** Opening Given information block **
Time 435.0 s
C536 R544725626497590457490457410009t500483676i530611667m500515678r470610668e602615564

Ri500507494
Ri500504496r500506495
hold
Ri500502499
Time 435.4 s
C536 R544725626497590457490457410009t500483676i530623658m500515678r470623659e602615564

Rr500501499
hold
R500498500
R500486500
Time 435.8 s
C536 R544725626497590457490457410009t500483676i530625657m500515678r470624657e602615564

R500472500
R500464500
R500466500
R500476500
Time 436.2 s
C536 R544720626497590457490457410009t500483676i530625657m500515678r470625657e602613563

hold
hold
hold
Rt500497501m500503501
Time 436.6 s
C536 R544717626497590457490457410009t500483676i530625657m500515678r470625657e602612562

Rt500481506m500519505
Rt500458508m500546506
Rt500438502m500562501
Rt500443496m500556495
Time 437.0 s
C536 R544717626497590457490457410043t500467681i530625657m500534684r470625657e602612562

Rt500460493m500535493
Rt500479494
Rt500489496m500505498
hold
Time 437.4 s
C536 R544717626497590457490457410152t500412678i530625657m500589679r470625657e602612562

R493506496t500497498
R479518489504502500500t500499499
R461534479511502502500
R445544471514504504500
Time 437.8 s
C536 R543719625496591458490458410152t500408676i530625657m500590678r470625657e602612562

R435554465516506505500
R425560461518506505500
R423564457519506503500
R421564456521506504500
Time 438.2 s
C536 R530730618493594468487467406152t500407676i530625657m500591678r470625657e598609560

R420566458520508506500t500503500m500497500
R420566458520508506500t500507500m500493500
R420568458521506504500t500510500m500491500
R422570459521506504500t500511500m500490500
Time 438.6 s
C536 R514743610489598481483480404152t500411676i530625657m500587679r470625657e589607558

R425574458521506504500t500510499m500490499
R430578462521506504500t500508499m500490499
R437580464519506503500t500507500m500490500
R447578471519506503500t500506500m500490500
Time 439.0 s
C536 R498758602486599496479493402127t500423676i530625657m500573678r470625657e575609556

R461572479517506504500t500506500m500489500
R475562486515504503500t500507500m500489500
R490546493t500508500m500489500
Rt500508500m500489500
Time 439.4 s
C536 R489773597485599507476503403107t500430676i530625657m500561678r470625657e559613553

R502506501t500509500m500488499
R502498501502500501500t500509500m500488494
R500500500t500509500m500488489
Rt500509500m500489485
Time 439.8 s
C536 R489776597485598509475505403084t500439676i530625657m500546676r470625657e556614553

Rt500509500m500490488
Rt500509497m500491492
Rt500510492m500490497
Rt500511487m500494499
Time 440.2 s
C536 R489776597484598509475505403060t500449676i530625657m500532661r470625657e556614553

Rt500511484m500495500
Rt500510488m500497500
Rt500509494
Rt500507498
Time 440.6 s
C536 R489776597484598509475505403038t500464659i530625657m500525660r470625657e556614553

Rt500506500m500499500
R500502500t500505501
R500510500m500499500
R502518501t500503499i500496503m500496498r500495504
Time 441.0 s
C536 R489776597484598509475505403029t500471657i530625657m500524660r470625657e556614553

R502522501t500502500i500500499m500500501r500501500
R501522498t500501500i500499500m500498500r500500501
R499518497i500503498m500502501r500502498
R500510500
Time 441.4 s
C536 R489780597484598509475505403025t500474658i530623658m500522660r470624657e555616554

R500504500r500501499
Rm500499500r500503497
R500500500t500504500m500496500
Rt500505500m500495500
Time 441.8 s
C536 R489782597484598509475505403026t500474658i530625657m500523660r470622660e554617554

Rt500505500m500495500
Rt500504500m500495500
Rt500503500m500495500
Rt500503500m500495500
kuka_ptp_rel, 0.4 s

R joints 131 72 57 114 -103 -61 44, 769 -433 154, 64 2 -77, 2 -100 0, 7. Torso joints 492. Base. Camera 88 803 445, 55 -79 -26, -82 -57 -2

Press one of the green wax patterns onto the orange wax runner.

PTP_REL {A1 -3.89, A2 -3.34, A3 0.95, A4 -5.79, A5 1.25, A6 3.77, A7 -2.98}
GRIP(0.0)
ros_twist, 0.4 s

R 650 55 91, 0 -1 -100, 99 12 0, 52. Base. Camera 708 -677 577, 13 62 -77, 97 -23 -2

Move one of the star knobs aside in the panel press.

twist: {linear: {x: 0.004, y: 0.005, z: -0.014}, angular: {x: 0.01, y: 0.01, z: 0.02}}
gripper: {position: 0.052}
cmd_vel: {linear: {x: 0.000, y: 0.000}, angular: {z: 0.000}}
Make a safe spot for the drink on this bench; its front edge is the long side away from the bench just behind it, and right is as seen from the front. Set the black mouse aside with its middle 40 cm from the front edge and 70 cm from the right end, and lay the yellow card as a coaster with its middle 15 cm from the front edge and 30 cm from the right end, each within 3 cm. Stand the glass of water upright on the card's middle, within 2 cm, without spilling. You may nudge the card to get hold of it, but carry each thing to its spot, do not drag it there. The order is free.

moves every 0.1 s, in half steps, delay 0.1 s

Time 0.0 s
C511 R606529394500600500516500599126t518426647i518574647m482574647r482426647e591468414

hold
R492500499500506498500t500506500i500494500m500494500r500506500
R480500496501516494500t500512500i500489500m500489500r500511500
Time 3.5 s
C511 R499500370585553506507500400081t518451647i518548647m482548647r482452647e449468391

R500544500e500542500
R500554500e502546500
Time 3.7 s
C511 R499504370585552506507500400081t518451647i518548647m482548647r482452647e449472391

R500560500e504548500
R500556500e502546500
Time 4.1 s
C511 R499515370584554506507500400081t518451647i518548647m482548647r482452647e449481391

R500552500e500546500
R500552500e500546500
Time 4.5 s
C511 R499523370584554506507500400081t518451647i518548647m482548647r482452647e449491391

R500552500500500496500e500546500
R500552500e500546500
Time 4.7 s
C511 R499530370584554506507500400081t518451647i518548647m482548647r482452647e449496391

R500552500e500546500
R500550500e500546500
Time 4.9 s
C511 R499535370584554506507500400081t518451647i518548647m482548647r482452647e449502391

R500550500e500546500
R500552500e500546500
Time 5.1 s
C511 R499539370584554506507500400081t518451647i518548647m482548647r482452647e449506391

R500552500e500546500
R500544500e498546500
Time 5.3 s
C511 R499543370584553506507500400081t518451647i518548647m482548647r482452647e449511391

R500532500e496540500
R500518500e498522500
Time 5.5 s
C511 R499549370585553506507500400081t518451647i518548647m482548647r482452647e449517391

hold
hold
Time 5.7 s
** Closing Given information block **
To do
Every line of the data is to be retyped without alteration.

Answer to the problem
Time 435.0 s
C536 R544725626497590457490457410009t500483676i530611667m500515678r470610668e602615564

Ri500507494
Ri500504496r500506495
hold
Ri500502499
Time 435.4 s
C536 R544725626497590457490457410009t500483676i530623658m500515678r470623659e602615564

Rr500501499
hold
R500498500
R500486500
Time 435.8 s
C536 R544725626497590457490457410009t500483676i530625657m500515678r470624657e602615564

R500472500
R500464500
R500466500
R500476500
Time 436.2 s
C536 R544720626497590457490457410009t500483676i530625657m500515678r470625657e602613563

hold
hold
hold
Rt500497501m500503501
Time 436.6 s
C536 R544717626497590457490457410009t500483676i530625657m500515678r470625657e602612562

Rt500481506m500519505
Rt500458508m500546506
Rt500438502m500562501
Rt500443496m500556495
Time 437.0 s
C536 R544717626497590457490457410043t500467681i530625657m500534684r470625657e602612562

Rt500460493m500535493
Rt500479494
Rt500489496m500505498
hold
Time 437.4 s
C536 R544717626497590457490457410152t500412678i530625657m500589679r470625657e602612562

R493506496t500497498
R479518489504502500500t500499499
R461534479511502502500
R445544471514504504500
Time 437.8 s
C536 R543719625496591458490458410152t500408676i530625657m500590678r470625657e602612562

R435554465516506505500
R425560461518506505500
R423564457519506503500
R421564456521506504500
Time 438.2 s
C536 R530730618493594468487467406152t500407676i530625657m500591678r470625657e598609560

R420566458520508506500t500503500m500497500
R420566458520508506500t500507500m500493500
R420568458521506504500t500510500m500491500
R422570459521506504500t500511500m500490500
Time 438.6 s
C536 R514743610489598481483480404152t500411676i530625657m500587679r470625657e589607558

R425574458521506504500t500510499m500490499
R430578462521506504500t500508499m500490499
R437580464519506503500t500507500m500490500
R447578471519506503500t500506500m500490500
Time 439.0 s
C536 R498758602486599496479493402127t500423676i530625657m500573678r470625657e575609556

R461572479517506504500t500506500m500489500
R475562486515504503500t500507500m500489500
R490546493t500508500m500489500
Rt500508500m500489500
Time 439.4 s
C536 R489773597485599507476503403107t500430676i530625657m500561678r470625657e559613553

R502506501t500509500m500488499
R502498501502500501500t500509500m500488494
R500500500t500509500m500488489
Rt500509500m500489485
Time 439.8 s
C536 R489776597485598509475505403084t500439676i530625657m500546676r470625657e556614553

Rt500509500m500490488
Rt500509497m500491492
Rt500510492m500490497
Rt500511487m500494499
Time 440.2 s
C536 R489776597484598509475505403060t500449676i530625657m500532661r470625657e556614553

Rt500511484m500495500
Rt500510488m500497500
Rt500509494
Rt500507498
Time 440.6 s
C536 R489776597484598509475505403038t500464659i530625657m500525660r470625657e556614553

Rt500506500m500499500
R500502500t500505501
R500510500m500499500
R502518501t500503499i500496503m500496498r500495504
Time 441.0 s
C536 R489776597484598509475505403029t500471657i530625657m500524660r470625657e556614553

R502522501t500502500i500500499m500500501r500501500
R501522498t500501500i500499500m500498500r500500501
R499518497i500503498m500502501r500502498
R500510500
Time 441.4 s
C536 R489780597484598509475505403025t500474658i530623658m500522660r470624657e555616554

R500504500r500501499
Rm500499500r500503497
R500500500t500504500m500496500
Rt500505500m500495500
Time 441.8 s
C536 R489782597484598509475505403026t500474658i530625657m500523660r470622660e554617554

Rt500505500m500495500
Rt500504500m500495500
Rt500503500m500495500
Rt500503500m500495500
kuka_ptp_rel, 0.4 s

R joints 131 72 57 114 -103 -61 44, 769 -433 154, 64 2 -77, 2 -100 0, 7. Torso joints 492. Base. Camera 88 803 445, 55 -79 -26, -82 -57 -2

Press one of the green wax patterns onto the orange wax runner.

PTP_REL {A1 -3.89, A2 -3.34, A3 0.95, A4 -5.79, A5 1.25, A6 3.77, A7 -2.98}
GRIP(0.0)
ros_twist, 0.4 s

R 650 55 91, 0 -1 -100, 99 12 0, 52. Base. Camera 708 -677 577, 13 62 -77, 97 -23 -2

Move one of the star knobs aside in the panel press.

twist: {linear: {x: 0.004, y: 0.005, z: -0.014}, angular: {x: 0.01, y: 0.01, z: 0.02}}
gripper: {position: 0.052}
cmd_vel: {linear: {x: 0.000, y: 0.000}, angular: {z: 0.000}}
Make a safe spot for the drink on this bench; its front edge is the long side away from the bench just behind it, and right is as seen from the front. Set the black mouse aside with its middle 40 cm from the front edge and 70 cm from the right end, and lay the yellow card as a coaster with its middle 15 cm from the front edge and 30 cm from the right end, each within 3 cm. Stand the glass of water upright on the card's middle, within 2 cm, without spilling. You may nudge the card to get hold of it, but carry each thing to its spot, do not drag it there. The order is free.

moves every 0.1 s, in half steps, delay 0.1 s

Time 0.0 s
C511 R606529394500600500516500599126t518426647i518574647m482574647r482426647e591468414

hold
R492500499500506498500t500506500i500494500m500494500r500506500
R480500496501516494500t500512500i500489500m500489500r500511500
Time 3.5 s
C511 R499500370585553506507500400081t518451647i518548647m482548647r482452647e449468391

R500544500e500542500
R500554500e502546500
Time 3.7 s
C511 R499504370585552506507500400081t518451647i518548647m482548647r482452647e449472391

R500560500e504548500
R500556500e502546500
Time 4.1 s
C511 R499515370584554506507500400081t518451647i518548647m482548647r482452647e449481391

R500552500e500546500
R500552500e500546500
Time 4.5 s
C511 R499523370584554506507500400081t518451647i518548647m482548647r482452647e449491391

R500552500500500496500e500546500
R500552500e500546500
Time 4.7 s
C511 R499530370584554506507500400081t518451647i518548647m482548647r482452647e449496391

R500552500e500546500
R500550500e500546500
Time 4.9 s
C511 R499535370584554506507500400081t518451647i518548647m482548647r482452647e449502391

R500550500e500546500
R500552500e500546500
Time 5.1 s
C511 R499539370584554506507500400081t518451647i518548647m482548647r482452647e449506391

R500552500e500546500
R500544500e498546500
Time 5.3 s
C511 R499543370584553506507500400081t518451647i518548647m482548647r482452647e449511391

R500532500e496540500
R500518500e498522500
Time 5.5 s
C511 R499549370585553506507500400081t518451647i518548647m482548647r482452647e449517391

hold
hold
Time 5.7 s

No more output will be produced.